Two newer classes of tools are being studied within this same frame. GLP-1 receptor agonists — the incretin-based medications now widely prescribed for type 2 diabetes and obesity — work upstream of the problem by improving glucose control, slowing gastric emptying, and reducing the caloric load that drives chronic hyperinsulinemia in the first place. By lowering the persistent insulin demand and improving insulin sensitivity, they shift the metabolic state away from the perpetual growth signal the longevity literature flags as pro-aging, although they are approved for metabolic and weight indications rather than for aging, and long-term human longevity data does not yet exist. MOTS-c, a small peptide encoded within mitochondrial DNA, points at the same axis from a different angle: in preclinical and animal studies it activates AMPK — the same energy sensor metformin engages — and has been researched for its capacity to improve insulin sensitivity, enhance glucose handling, and counter diet-induced metabolic dysfunction. MOTS-c remains an investigational, research-only compound rather than an approved therapy, and the human evidence is still early, but its mechanism converges with what the worm-to-mouse work suggests: tools that relieve chronic insulin excess and re-engage cellular maintenance programs are pointing in the direction the longevity science keeps indicating.
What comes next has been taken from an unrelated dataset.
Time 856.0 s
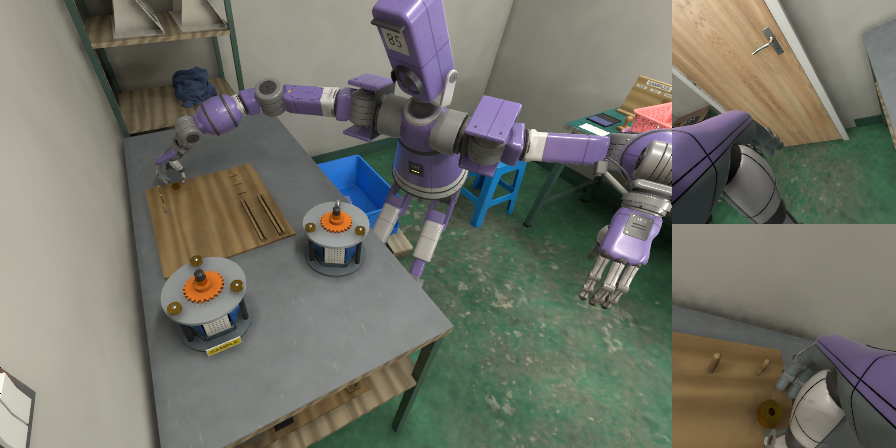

The thread running from a long-lived worm to a metformin trial is a single one: the insulin/IGF-1 pathway is not merely a glucose thermostat but a master switch between growth and maintenance. The interventions researched in this space — caloric restriction, exercise, and where appropriate tools like metformin or GLP-1 agonists — are studied for their capacity to nudge that switch toward the maintenance state the longevity literature keeps pointing to, without tipping into the metabolic disease that too little signaling produces. How well a body holds that balance over decades may turn out to be one of the more meaningful determinants of how it ages.